Why is increasing the non-linearity of neural networks desired?

Question

On the wikipedia page of convolutional neural networks, it is stated that rectified linear units are applied to increase the non-linearity of the decision function and of the overall network: https://en.wikipedia.org/wiki/Convolutional_neural_network#ReLU_layer

Why is increasing non-linearity desired? What effect does it have on the overall performance of the model?

DeltaIV · Answer 1 · 2019-04-04T18:40:08.743

That part of the Wikipedia article leaves a bit to be desired. Let's separate two aspects:

The need for nonlinear activation functions

It's obvious that a feedforward neural network with linear activation functions and $n$ layers each having $m$ hidden units (linear neural network, for brevity) is equivalent to a linear neural network without hidden layers. Proof:

$$ y = h(\mathbf{x})=\mathbf{b}_n+W_n(\mathbf{b}_{n-1}+W_{n-1}(\dots (\mathbf{b}_1+W_1 \mathbf{x})\dots))=\mathbf{b}_n+W_n\mathbf{b}_{n-1}+W_nW_{n-1}\mathbf{b}_{n-2}+\dots+W_nW_{n-1}\dots W_1\mathbf{x}=\mathbf{b}'+W'\mathbf{x}$$

Thus it's clear that adding layers ("going deep") doesn't increase the approximation power of a linear neural network at all, unlike for nonlinear neural network.

Also, nonlinear activation functions are needed for the universal approximation theorem for neural networks to be valid. This theorem states that under certain conditions, for any continuous function $f:[0,1]^d\to\mathbb{R}$ and any $\epsilon>0$, there exist a neural network with one hidden layer and a sufficiently large number of hidden units $m$ which approximates $f$ on $[0,1]^d$ uniformly to within $\epsilon$. One of the conditions for the universal approximation theorem to be valid is that the neural network is a composition of nonlinear activation functions: if only linear functions are used, the theorem is not valid anymore. Thus we know that there exist some continuous functions over hypercubes which we just can't approximate accurately with linear neural networks.

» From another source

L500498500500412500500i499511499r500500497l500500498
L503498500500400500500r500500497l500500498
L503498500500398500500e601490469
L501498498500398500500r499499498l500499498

You can see the limits of linear neural networks in practice, thanks to the Tensorflow playground. I built a 4 hidden layers linear neural network for classification. As you can see, no matter how many layers you use, the linear neural network can only find linear separation boundaries, since it's equivalent to a linear neural network without hidden layers, i.e., to a linear classifier.

The need for ReLU

The activation function $h(s)=\max(0,cs)$ is not used because "it increases the nonlinearity of the decision function": whatever that may mean, ReLU is no more nonlinear than $\tanh$, sigmoid, etc. The actual reason why it's used is that, when stacking more and more layers in a CNN, it has been empirically observed that a CNN with ReLU is much easier and faster to train than a CNN with $\tanh$ (the situation with a sigmoid is even worse). Why is it so? There are two theories currently:

$\tanh(s)$ has the vanishing gradient problem. As the independent variable $s$ goes to $\pm \infty$, the derivative of $\tanh(s)$ goes to 0:

This means that as more layers are stacked, the gradients get smaller and smaller. Since the step in weight space of the backpropagation algorithm is proportional to the magnitude of the gradient, vanishing gradients mean that the neural network cannot be trained anymore. This manifests itself in training times which increase exponentially with the increase in the number of layers. On the contrary, the derivative of ReLU is constant (equal to $c$) if $s>0$, no matter how many layers we stack (it's also equal to 0 if $s<0$ which leads to the dead neurons issue, but this is another problem).

there are theorems which guarantee that local minima, under certain conditions, are global minima (see here). Some of the assumptions of these theorems don't hold if the activation function is a $\tanh$ or sigmoid, but they hold if the activation function is a ReLU.

+1 for "since it's equivalent to a linear neural network without hidden layers, i.e., to a linear classifier." as a beautiful summary of the proof above — 3yanlis1bos, Sep 10 '19 at 01:56

score 11 · Answer 2 · edited Feb 15 '23 at 05:50

11

I'll give you a very loose analogy (emphasis is important here) that may help you understand the intuition. There's this technical drawing tool, called a French curve, here's an example:

We were trained to use it in high school in a technical drawing class. These days, the same class is taught with CAD software, so you may not have encountered it. See, how to use them in this video.

Here's a straight ruler:

_{(source: officeworks.com.au)}

Can you draw a curved line with a straight ruler? Of course, you can! However, it's more work. Take a look at this video to appreciate the difference.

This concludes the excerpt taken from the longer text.